Serial beam scanning for a 2-1/2 D image with these works pretty good for large objects that can even be pretty distant … like mapping the spaces with buildings, bridges, trees, walls, fences, cars, curbs, etc. Especially when the vehicle isn’t moving.
The pixel resolution however is very poor, and doesn’t significantly aid in detecting small objects (small children for example) out at the stopping distance range the guidance system needs.
That get’s worse when the vehicle is moving (actually 6 axis bouncing around with road induced motion) so that scan lines are not well defined in the mapped image space. This effectively cuts the already poor resolution. Slowing the scan rate, just makes the motion induced jitter worse, rather than actually improving resolution.
it’s much easier to dynamically stabilize frame at a time capture devices – at least all the pixels mapped from the target image then have a fixed relationship based on the sensor geometry and known lens distortions.
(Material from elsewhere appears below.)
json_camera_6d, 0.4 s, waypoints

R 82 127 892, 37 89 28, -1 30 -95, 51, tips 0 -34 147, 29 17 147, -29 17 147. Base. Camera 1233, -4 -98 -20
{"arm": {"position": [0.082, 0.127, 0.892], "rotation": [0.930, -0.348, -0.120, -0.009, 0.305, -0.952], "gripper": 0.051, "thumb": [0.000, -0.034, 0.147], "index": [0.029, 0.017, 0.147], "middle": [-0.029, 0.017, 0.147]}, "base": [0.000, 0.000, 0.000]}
Otherwise the LIDAR unit needs some significant physical stabilization … at least 3 axis, if not 6 axis to isolate vehicle motion from the sensor, for at least 3-5 frames in order to recognize small objects.
How many pixels are required to identify a child at wet/icy pavement stopping distance at 45mph? Does the sensor exceed that? Does the sensor have at least human eye pixel resolution?
Motion blur is easily eliminated with Microvision scanning tech. You might want to study the technicals before showing such doubt.
Whatever capabilities you might expect from a person will be exceeded by the machine. Human eye resolution has nothing to do with it especially since we are talking 360 degrees viewing. What human eye does that?
I bet you had a hard time buying your 1st computer.
“How do you distinguish your own lidar backsplash from the light (direct or reflected) from someone else’s laser – or even other lasers on your own car?”
Direct-Sequence Optical Code Division Multiple Access (DS-OCDMA). Google it.